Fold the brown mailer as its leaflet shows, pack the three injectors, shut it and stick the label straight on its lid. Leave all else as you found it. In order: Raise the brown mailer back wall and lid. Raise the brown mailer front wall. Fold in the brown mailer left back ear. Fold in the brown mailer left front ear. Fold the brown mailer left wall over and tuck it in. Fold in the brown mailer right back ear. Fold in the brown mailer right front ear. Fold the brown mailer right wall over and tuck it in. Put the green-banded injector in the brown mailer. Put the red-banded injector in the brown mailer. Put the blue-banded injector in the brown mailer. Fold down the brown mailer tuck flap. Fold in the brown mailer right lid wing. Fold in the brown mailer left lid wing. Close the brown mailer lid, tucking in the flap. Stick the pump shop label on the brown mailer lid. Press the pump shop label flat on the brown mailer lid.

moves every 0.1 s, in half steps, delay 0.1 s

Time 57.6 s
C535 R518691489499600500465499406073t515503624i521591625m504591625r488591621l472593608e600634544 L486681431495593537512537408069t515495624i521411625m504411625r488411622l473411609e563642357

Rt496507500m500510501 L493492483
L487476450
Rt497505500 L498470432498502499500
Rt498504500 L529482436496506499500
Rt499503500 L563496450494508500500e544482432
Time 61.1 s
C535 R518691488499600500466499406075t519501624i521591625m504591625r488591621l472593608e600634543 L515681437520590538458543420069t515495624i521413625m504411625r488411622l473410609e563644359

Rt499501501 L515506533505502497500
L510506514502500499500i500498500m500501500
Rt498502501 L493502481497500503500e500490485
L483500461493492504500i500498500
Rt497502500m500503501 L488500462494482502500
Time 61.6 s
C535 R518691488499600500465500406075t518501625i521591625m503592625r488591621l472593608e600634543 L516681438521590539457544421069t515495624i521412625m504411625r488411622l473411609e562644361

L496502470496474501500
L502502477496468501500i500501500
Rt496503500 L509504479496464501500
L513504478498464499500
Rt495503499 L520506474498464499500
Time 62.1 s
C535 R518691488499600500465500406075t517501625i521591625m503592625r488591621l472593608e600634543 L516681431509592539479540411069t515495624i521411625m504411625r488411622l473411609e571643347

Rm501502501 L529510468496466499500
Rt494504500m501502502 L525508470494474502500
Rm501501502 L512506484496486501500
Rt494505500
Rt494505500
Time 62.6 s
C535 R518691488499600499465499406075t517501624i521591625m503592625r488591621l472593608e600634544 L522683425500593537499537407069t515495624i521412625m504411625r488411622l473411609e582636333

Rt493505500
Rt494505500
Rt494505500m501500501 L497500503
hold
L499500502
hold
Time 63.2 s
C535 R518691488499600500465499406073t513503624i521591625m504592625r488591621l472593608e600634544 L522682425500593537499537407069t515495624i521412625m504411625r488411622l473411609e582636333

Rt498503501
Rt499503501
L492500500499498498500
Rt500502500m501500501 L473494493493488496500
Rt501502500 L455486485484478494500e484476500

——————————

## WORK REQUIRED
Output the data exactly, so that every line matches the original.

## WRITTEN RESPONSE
Fold the brown mailer as its leaflet shows, pack the three injectors, shut it and stick the label straight on its lid. Leave all else as you found it. In order: Raise the brown mailer back wall and lid. Raise the brown mailer front wall. Fold in the brown mailer left back ear. Fold in the brown mailer left front ear. Fold the brown mailer left wall over and tuck it in. Fold in the brown mailer right back ear. Fold in the brown mailer right front ear. Fold the brown mailer right wall over and tuck it in. Put the green-banded injector in the brown mailer. Put the red-banded injector in the brown mailer. Put the blue-banded injector in the brown mailer. Fold down the brown mailer tuck flap. Fold in the brown mailer right lid wing. Fold in the brown mailer left lid wing. Close the brown mailer lid, tucking in the flap. Stick the pump shop label on the brown mailer lid. Press the pump shop label flat on the brown mailer lid.

moves every 0.1 s, in half steps, delay 0.1 s

Time 57.6 s
C535 R518691489499600500465499406073t515503624i521591625m504591625r488591621l472593608e600634544 L486681431495593537512537408069t515495624i521411625m504411625r488411622l473411609e563642357

Rt496507500m500510501 L493492483
L487476450
Rt497505500 L498470432498502499500
Rt498504500 L529482436496506499500
Rt499503500 L563496450494508500500e544482432
Time 61.1 s
C535 R518691488499600500466499406075t519501624i521591625m504591625r488591621l472593608e600634543 L515681437520590538458543420069t515495624i521413625m504411625r488411622l473410609e563644359

Rt499501501 L515506533505502497500
L510506514502500499500i500498500m500501500
Rt498502501 L493502481497500503500e500490485
L483500461493492504500i500498500
Rt497502500m500503501 L488500462494482502500
Time 61.6 s
C535 R518691488499600500465500406075t518501625i521591625m503592625r488591621l472593608e600634543 L516681438521590539457544421069t515495624i521412625m504411625r488411622l473411609e562644361

L496502470496474501500
L502502477496468501500i500501500
Rt496503500 L509504479496464501500
L513504478498464499500
Rt495503499 L520506474498464499500
Time 62.1 s
C535 R518691488499600500465500406075t517501625i521591625m503592625r488591621l472593608e600634543 L516681431509592539479540411069t515495624i521411625m504411625r488411622l473411609e571643347

Rm501502501 L529510468496466499500
Rt494504500m501502502 L525508470494474502500
Rm501501502 L512506484496486501500
Rt494505500
Rt494505500
Time 62.6 s
C535 R518691488499600499465499406075t517501624i521591625m503592625r488591621l472593608e600634544 L522683425500593537499537407069t515495624i521412625m504411625r488411622l473411609e582636333

Rt493505500
Rt494505500
Rt494505500m501500501 L497500503
hold
L499500502
hold
Time 63.2 s
C535 R518691488499600500465499406073t513503624i521591625m504592625r488591621l472593608e600634544 L522682425500593537499537407069t515495624i521412625m504411625r488411622l473411609e582636333

Rt498503501
Rt499503501
L492500500499498498500
Rt500502500m501500501 L473494493493488496500
Rt501502500 L455486485484478494500e484476500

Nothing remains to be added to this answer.